Tuesday, September 11, 2007

Elasticity of Photography

My college macro economics professor used to explain the Elasticity of Demand as a rubber band with one end attached to a particular product and the other end attached to its price. As the price rises, the demand (represented by the rubber band) stretches to the point that the consumer is willing to pay, until the price becomes too high for the consumer and the rubber band breaks. So, when Pepsi prices rise to a certain point, more people start to buy Coke, etc.

With this philosophy in mind, I've been taking note of my own photography business' elasticity and have found some interesting things:

1. By the end of 2007, we will have done three separate shoots in the state of California. Is this because there are no photographers in California? It's very expensive for a client to fly me, my equipment and assistant out to a location while paying for hotel, rental car and meals for a week or more. My guess is these clients (who I have worked with previously) appreciate our images and the easy process of working with us. For these two clients, our services are highly elastic relative to the cost of working with us.

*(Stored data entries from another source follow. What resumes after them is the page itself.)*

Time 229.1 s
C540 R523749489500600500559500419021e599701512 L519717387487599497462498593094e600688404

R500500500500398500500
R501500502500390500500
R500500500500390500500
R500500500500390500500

2. Back in 2004, we spent six weeks shooting resorts in Hong Kong and Bali while flying from our base in Florida. In this case, our services were extremely elastic.

3. While we seem to be good enough for resorts around the globe, we apparently don't have much clout here at home. For instance the Boca Raton Resort & Club—long considered a playground for the wealthy—is so geographically close that I can actually see that pink tower from just outside my house. However, when I offered them a quotation to shoot their property, they quickly hung up the phone and never called back. I guess they consider my work completely inelastic.

My college professor would be so proud.